Update Applicable to:
All businesses that receive tips and all businesses with salary workers in the state of Pennsylvania.
On March 21, 2022, Pennsylvania’s Independent Regulatory Review Commission (IRRC) approved the regulation that will clarify when an employer may apply the tip credit and when tip pooling is permitted and clarifies how to calculate the base hourly rate for salaried employees for purposes of paying overtime.
What are the details?
Beginning on August 5, 2022, several new tips and overtime regulations will go into effect. Below are the key changes along with a short, detailed summary:
- Who is a “tipped employee”?
Updates the definition of “tipped employee,” adjusting for inflation since 1977, by increasing the amount in tips an employee must receive monthly from $30 to $135 before an employer can reduce an employee’s hourly wage from $7.25 per hour to as low as $2.83 per hour.
- 80/20 Rule
Aligns with federal regulations by codifying that in order for employers to take a tip credit, among other factors, the employee must spend at least 80 percent of their time on duties that directly generate tips, commonly known as the “80/20 rule.”
- Tip Pooling
Aligns with updated federal regulations that allow for tip pooling among employees but in most cases excluding managers, supervisors, and business owners.

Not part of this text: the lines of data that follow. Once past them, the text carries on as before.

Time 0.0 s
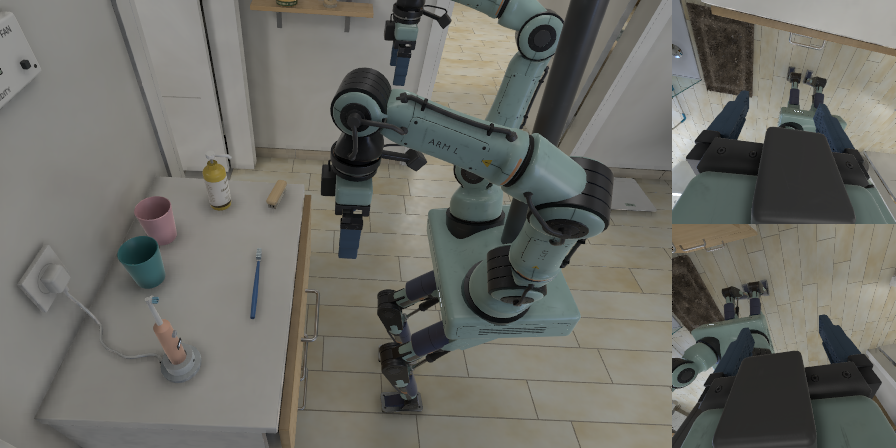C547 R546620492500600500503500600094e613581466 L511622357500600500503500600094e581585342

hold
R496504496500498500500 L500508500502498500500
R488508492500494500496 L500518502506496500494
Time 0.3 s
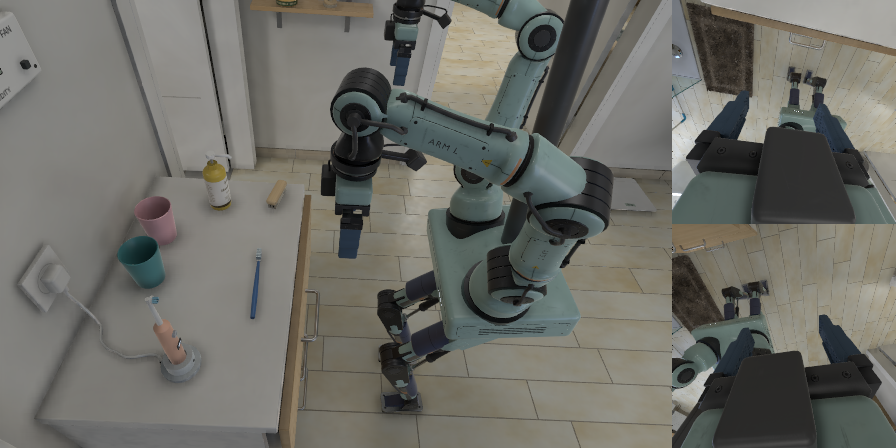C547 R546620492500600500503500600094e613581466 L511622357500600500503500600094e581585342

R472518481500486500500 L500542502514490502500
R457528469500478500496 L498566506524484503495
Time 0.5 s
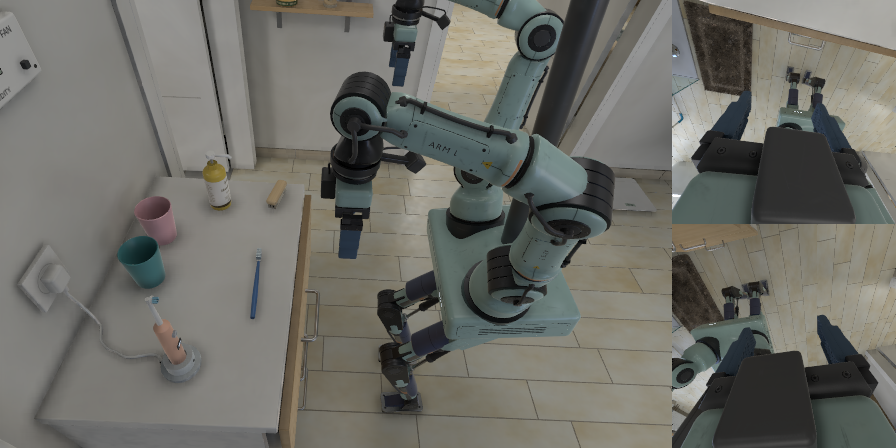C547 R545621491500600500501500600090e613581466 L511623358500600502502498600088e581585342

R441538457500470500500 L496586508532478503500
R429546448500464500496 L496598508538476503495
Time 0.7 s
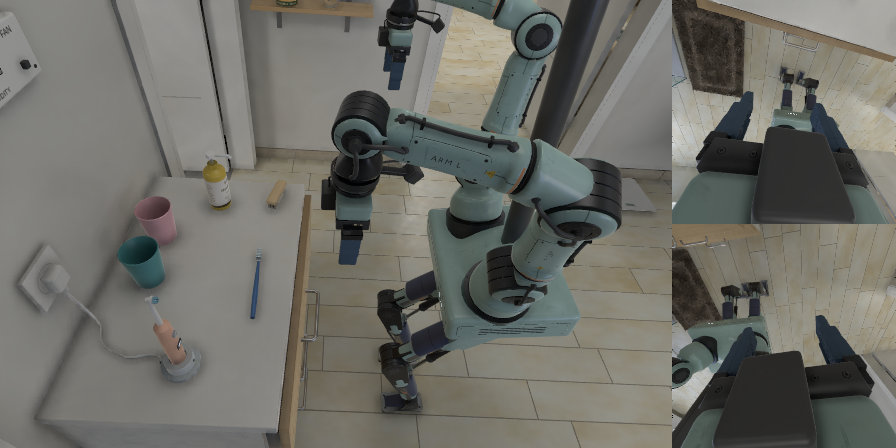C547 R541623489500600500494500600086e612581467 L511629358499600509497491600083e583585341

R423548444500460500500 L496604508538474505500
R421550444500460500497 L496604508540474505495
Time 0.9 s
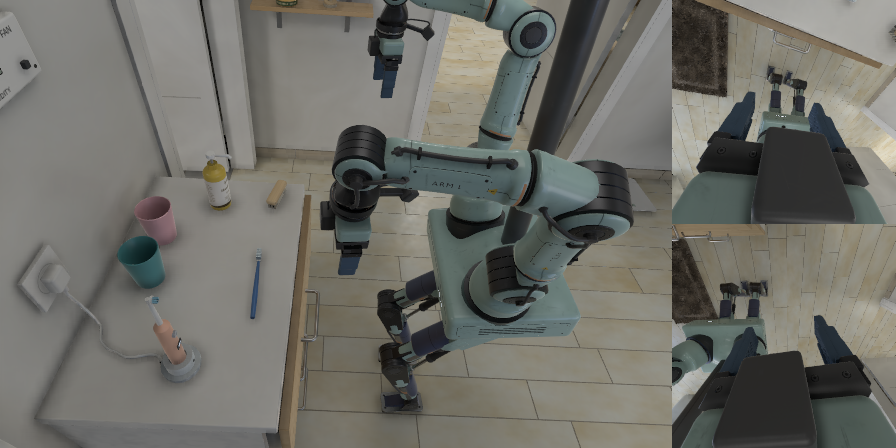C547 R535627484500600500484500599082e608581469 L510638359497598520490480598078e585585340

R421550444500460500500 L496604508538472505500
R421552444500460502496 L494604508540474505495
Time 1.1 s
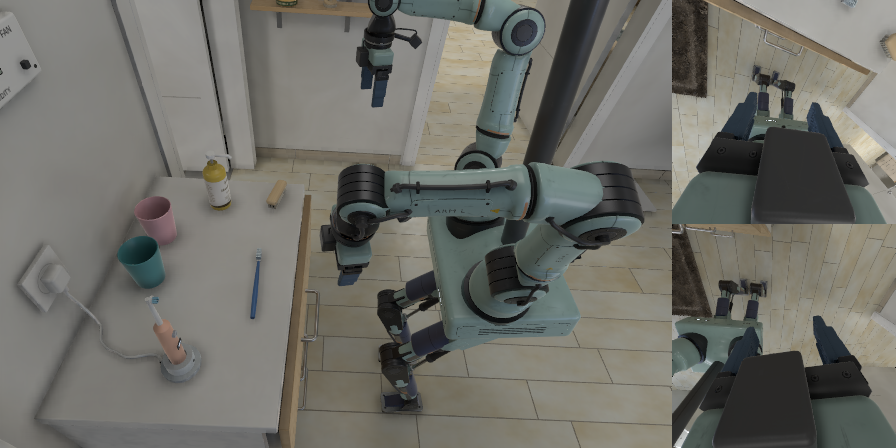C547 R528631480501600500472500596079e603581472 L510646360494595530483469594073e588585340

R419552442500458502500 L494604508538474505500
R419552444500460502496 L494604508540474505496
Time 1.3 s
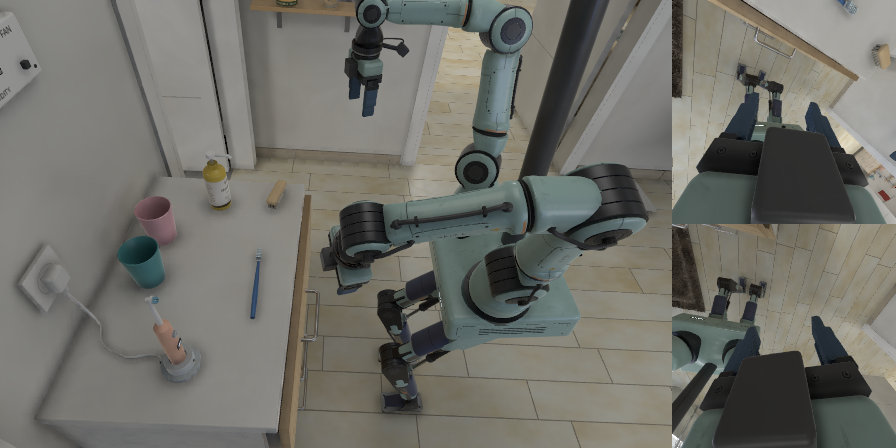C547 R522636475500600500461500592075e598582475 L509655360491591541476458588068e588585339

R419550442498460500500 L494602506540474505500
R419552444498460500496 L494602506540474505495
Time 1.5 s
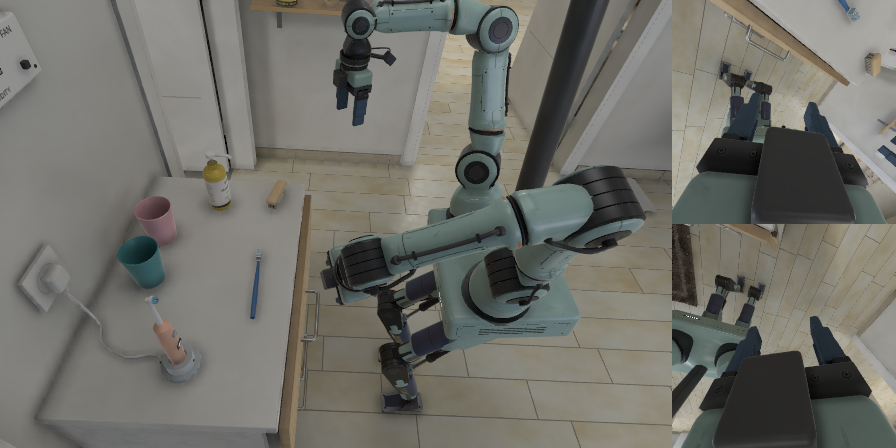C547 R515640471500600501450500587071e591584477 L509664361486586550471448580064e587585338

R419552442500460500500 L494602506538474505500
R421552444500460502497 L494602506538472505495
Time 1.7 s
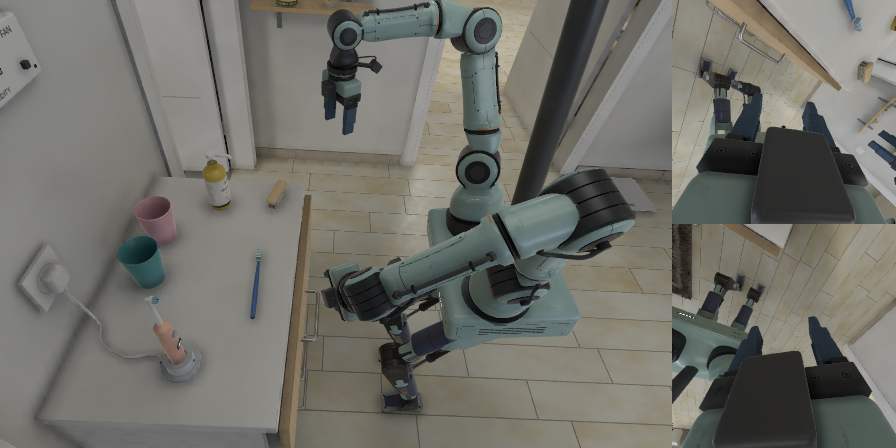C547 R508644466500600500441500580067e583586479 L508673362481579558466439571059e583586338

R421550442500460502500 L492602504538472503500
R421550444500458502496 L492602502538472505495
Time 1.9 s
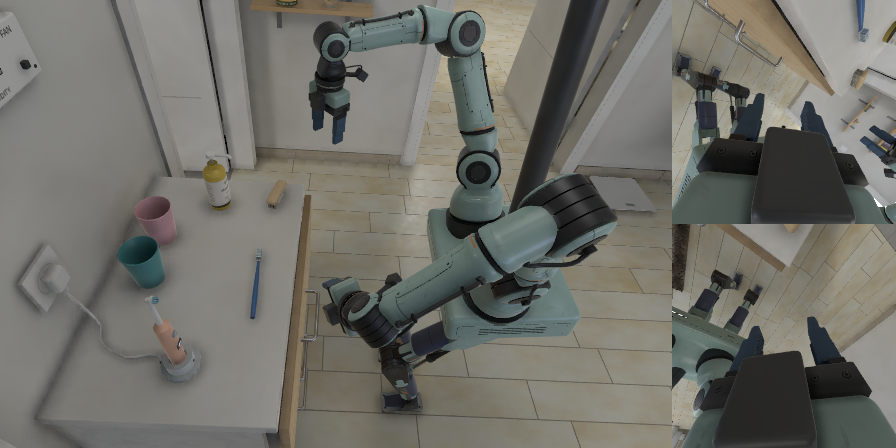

- Credit Card Fees and the Tip Credit
Puts in place a prohibition on employers deducting credit card and other non-cash payment processing transaction fees from an employee’s tip included with a credit card payment or other non-cash methods of payment.
- Service Charge Disclosure to Customers
Puts in place a requirement for employers to clarify that automatic service charges are not gratuities for tipped employees.
- Overtime Regulations
The final-form regulation also updates the definition of “regular rate” for salaried employees whose overtime pay is determined by a fluctuating workweek, clarifying that for the purpose of calculating overtime, the “regular rate” is based on a 40-hour work week.
Additionally, this new regulation will codify the Pennsylvania Supreme Court’s holding in Chevalier. v. General Nutrition Centers, 2019 U.S. Dist. LEXIS 6521 (Pa. 2019) and will eliminate the right of Pennsylvania employers to utilize the fluctuating work week for salaried, non-exempt employees.
Under the fluctuating workweek approach (permitted under federal law), the overtime premium of a salaried, non-exempt employee is paid on a half-time basis, as compared to the typical requirement that overtime premiums be paid on a time and a half basis for hourly, non-exempt employees.
For more information, please see the links below:
What do employers need to do?
Employers should review the links provided above and make immediate adjustments to their payroll and overtime policies to ensure they are in compliance with the new law.